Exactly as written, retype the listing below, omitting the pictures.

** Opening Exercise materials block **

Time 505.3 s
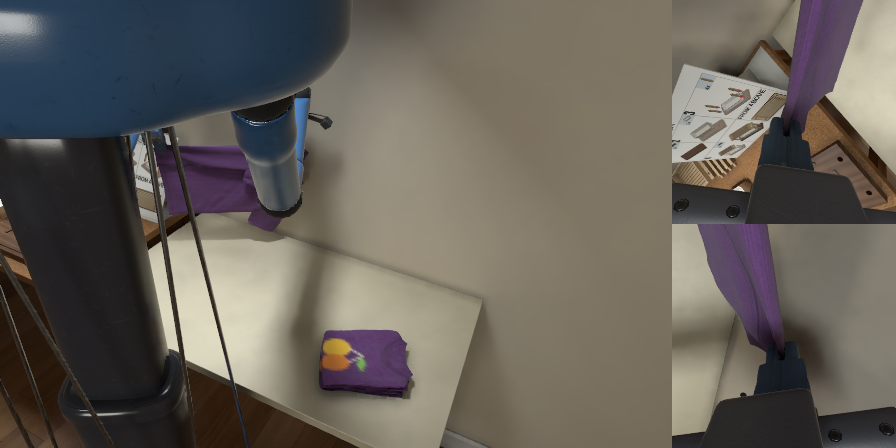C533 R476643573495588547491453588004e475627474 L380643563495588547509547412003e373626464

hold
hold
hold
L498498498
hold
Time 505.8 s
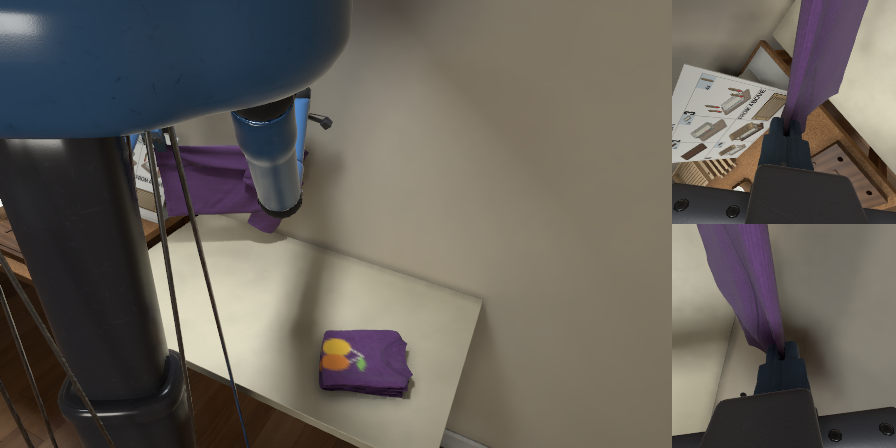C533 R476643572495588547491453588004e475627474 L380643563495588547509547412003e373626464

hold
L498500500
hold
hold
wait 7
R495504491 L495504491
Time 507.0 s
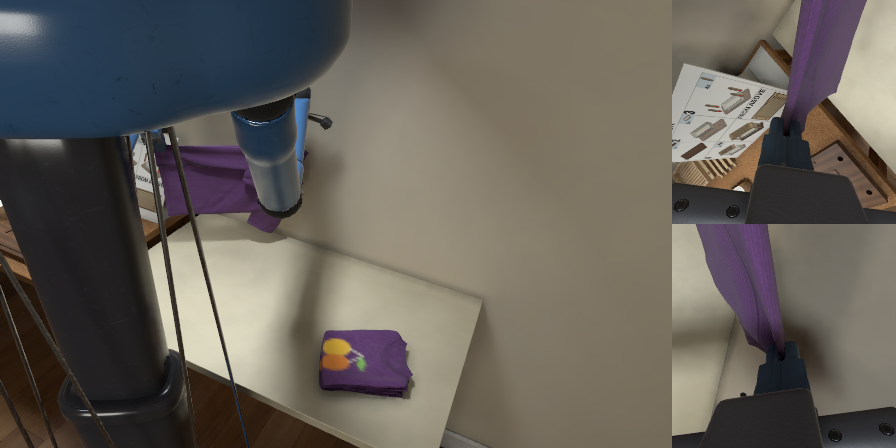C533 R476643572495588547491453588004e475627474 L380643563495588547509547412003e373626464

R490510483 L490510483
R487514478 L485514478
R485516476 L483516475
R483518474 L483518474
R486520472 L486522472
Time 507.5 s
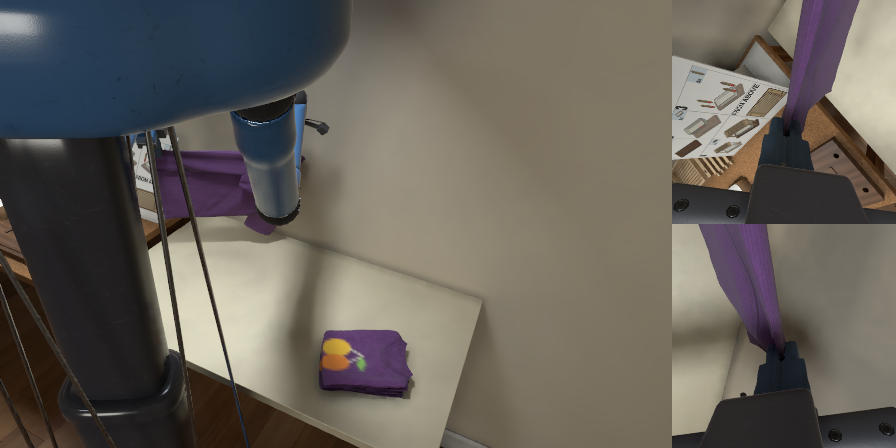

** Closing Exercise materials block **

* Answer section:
Time 505.3 s
C533 R476643573495588547491453588004e475627474 L380643563495588547509547412003e373626464

hold
hold
hold
L498498498
hold
Time 505.8 s
C533 R476643572495588547491453588004e475627474 L380643563495588547509547412003e373626464

hold
L498500500
hold
hold
wait 7
R495504491 L495504491
Time 507.0 s
C533 R476643572495588547491453588004e475627474 L380643563495588547509547412003e373626464

R490510483 L490510483
R487514478 L485514478
R485516476 L483516475
R483518474 L483518474
R486520472 L486522472
Time 507.5 s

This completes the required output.